Density-based Object Detection in Crowded Scenes
Chenyang Zhao, Jia Wan, Antoni B. Chan
TL;DR
This work tackles object detection in crowded scenes, where heavy overlap leads to ambiguous anchor assignments and excessive suppression by non-maximum suppression. It introduces Density-Guided Anchors (DGA), which jointly optimize anchor assignment and positive sample re-weighting through a predicted instance density map learned via an unbalanced optimal transport (UOT) loss, augmented by an overlap-aware transport cost to reduce ambiguity from overlapping objects. It also proposes Density-Guided NMS (DG-NMS), which uses the predicted density to adapt NMS thresholds and applies density-based decay to remaining proposals during suppression. Across CrowdHuman and CityPersons, the proposed framework yields consistent gains over diverse baselines, demonstrating improved robustness to crowdedness and establishing a practical approach for reliable detection in densely packed scenes.
Abstract
Compared with the generic scenes, crowded scenes contain highly-overlapped instances, which result in: 1) more ambiguous anchors during training of object detectors, and 2) more predictions are likely to be mistakenly suppressed in post-processing during inference. To address these problems, we propose two new strategies, density-guided anchors (DGA) and density-guided NMS (DG-NMS), which uses object density maps to jointly compute optimal anchor assignments and reweighing, as well as an adaptive NMS. Concretely, based on an unbalanced optimal transport (UOT) problem, the density owned by each ground-truth object is transported to each anchor position at a minimal transport cost. And density on anchors comprises an instance-specific density distribution, from which DGA decodes the optimal anchor assignment and re-weighting strategy.
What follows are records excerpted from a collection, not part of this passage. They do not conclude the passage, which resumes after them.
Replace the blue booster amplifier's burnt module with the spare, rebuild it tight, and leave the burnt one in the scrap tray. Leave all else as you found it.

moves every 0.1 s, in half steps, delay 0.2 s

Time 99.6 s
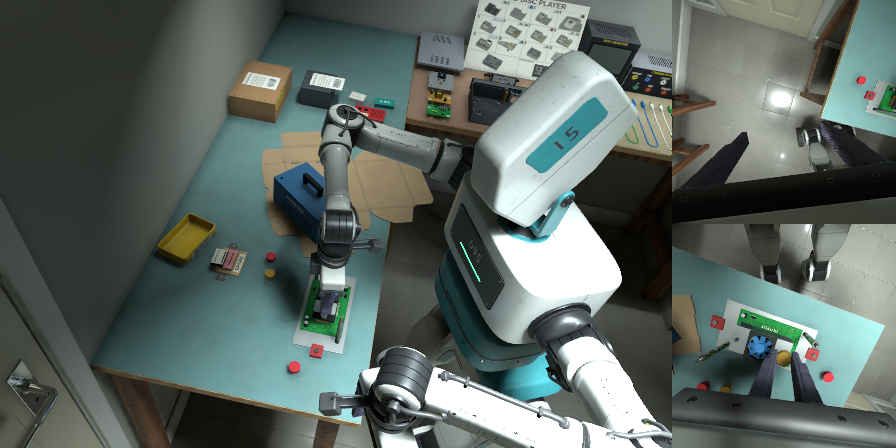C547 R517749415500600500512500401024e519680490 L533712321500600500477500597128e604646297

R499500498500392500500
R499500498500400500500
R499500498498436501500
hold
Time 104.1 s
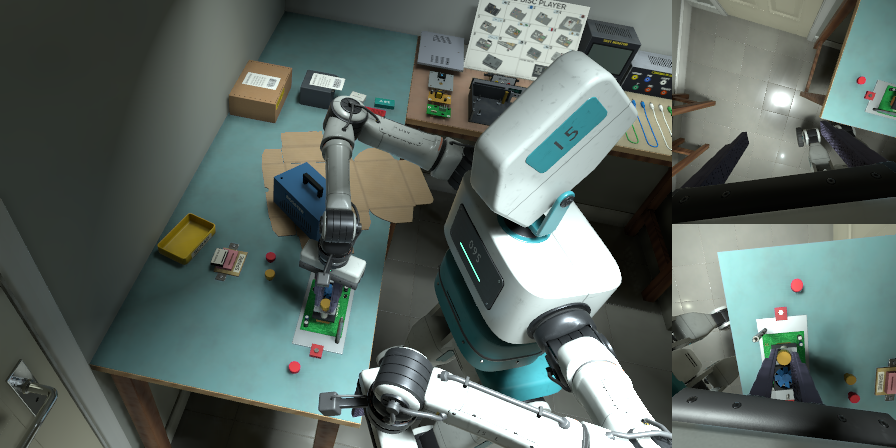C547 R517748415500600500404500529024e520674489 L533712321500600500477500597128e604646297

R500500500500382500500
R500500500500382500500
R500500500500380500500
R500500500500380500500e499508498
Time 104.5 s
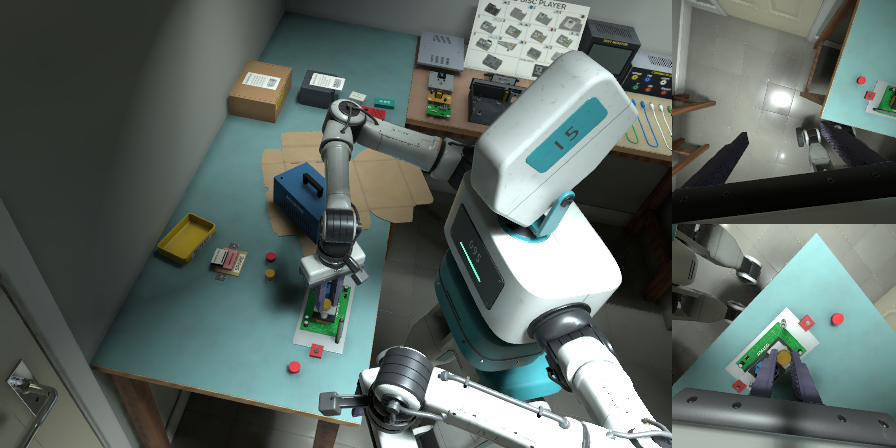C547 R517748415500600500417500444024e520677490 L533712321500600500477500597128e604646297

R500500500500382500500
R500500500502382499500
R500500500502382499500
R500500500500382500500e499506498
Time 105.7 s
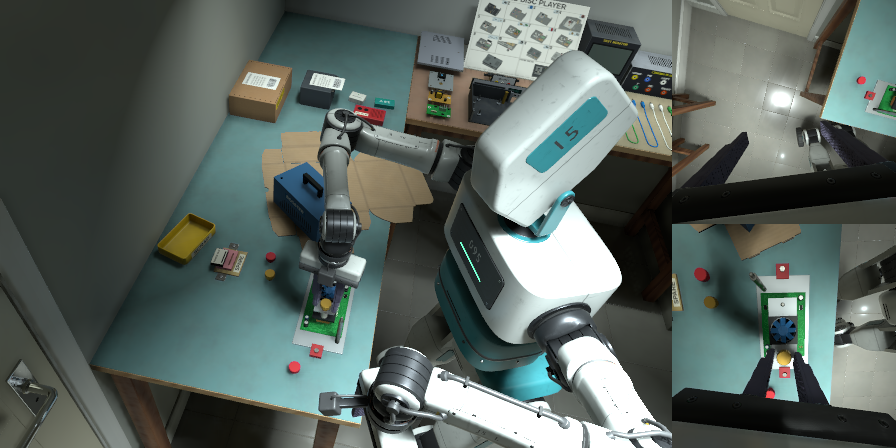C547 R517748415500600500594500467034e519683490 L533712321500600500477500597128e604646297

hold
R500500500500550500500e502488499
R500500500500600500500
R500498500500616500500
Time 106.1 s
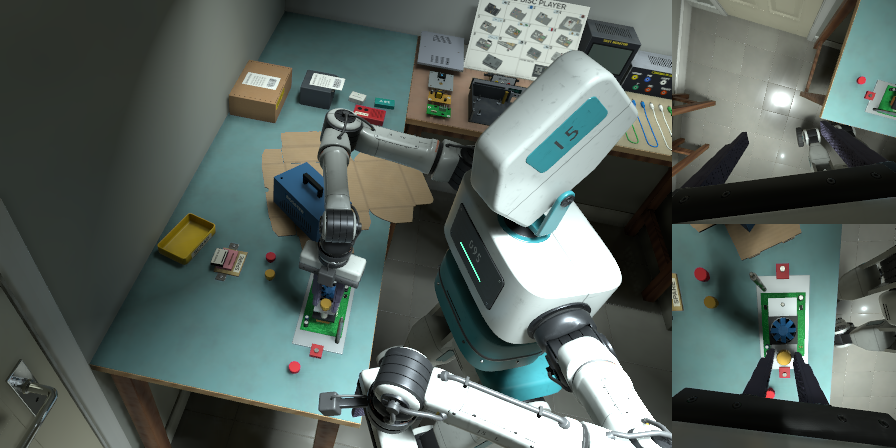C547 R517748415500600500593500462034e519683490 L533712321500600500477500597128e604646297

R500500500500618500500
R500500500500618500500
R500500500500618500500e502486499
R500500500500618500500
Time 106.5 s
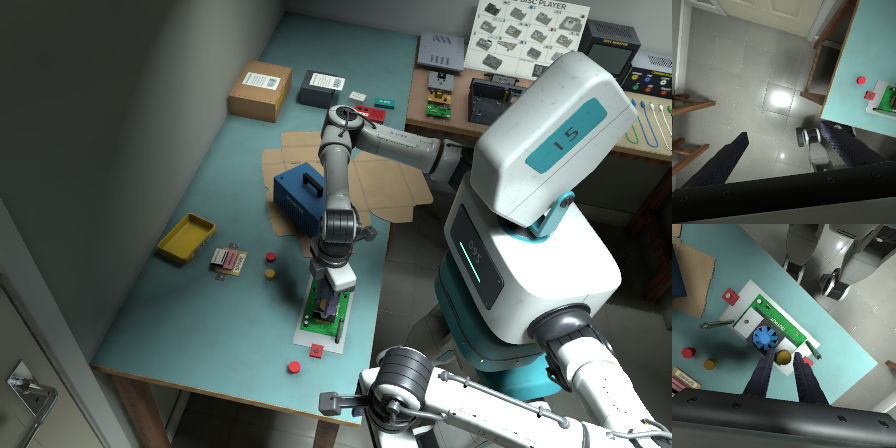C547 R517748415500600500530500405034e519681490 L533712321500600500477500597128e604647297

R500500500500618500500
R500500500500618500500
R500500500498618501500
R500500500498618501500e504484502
Meanwhile, DG-NMS utilizes the predicted density map to adaptively adjust the NMS threshold to reduce mistaken suppressions. In the UOT, a novel overlap-aware transport cost is specifically designed for ambiguous anchors caused by overlapped neighboring objects. Extensive experiments on the challenging CrowdHuman dataset with Citypersons dataset demonstrate that our proposed density-guided detector is effective and robust to crowdedness. The code and pre-trained models will be made available later.